Figure 4.
Release of initiation factors from 48S complexes assembled on β-globin mRNA after hydrolysis of eIF2-bound GTP. (A,B) Association of 32P-eIF3j-(A) and 32P-eIF3j+ (B) with 48S complexes assembled on β-globin mRNA in the presence of eIF2, eIF3, eIF1, eIF1A, eIF4A, eIF4B, and eIF4F before and after incubation with eIF5, ΔeIF5B, and 60S subunits, as indicated, and assayed after sucrose density gradient centrifugation by Cerenkov counting and gel electrophoresis/autoradiography of peak fractions (inset panels). (C) Association of [35S]Met-
with ribosomal complexes formed after incubating 48S complexes with eIF5, ΔeIF5B, and 60S subunits, as indicated, and separated by sucrose density gradient centrifugation. Upper fractions of gradients have been omitted for clarity.
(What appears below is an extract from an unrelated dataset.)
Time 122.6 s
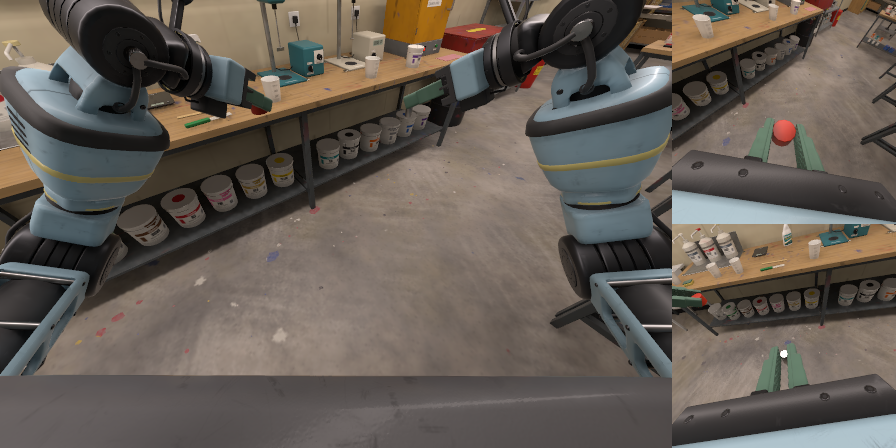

Ribosomal complexes are indicated above appropriate peaks. (D,E) Association of eIF1, eIF2, eIF3j- and eIF3j+ with 40S subunits before and after treatment with eIF5 and ΔeIF5B of 48S complexes assembled on β-globin mRNA, analyzed by fluorescent SYPRO staining (D) or immunoblotting (E), after gel electrophoresis of peak fractions obtained after sucrose density gradient centrifugation of ribosomal complexes. eIF2 and eIF3 subunits, eIF1, and ribosomal proteins are indicated. (F) Association of β-globin mRNA with 48S complexes before and after incubation with eIF5, eIF5, and ΔeIF5B, or eIF5, ΔeIF5B, and 60S subunits, and association with 80S ribosomes formed by incubating 48S complexes with eIF5, ΔeIF5B, and 60S subunits, indicated by toeprints 15-17 nt from the initiation codon. The red arrowheads indicate the positions of A, U, and G nucleotides of the β-globin mRNA initiation codon.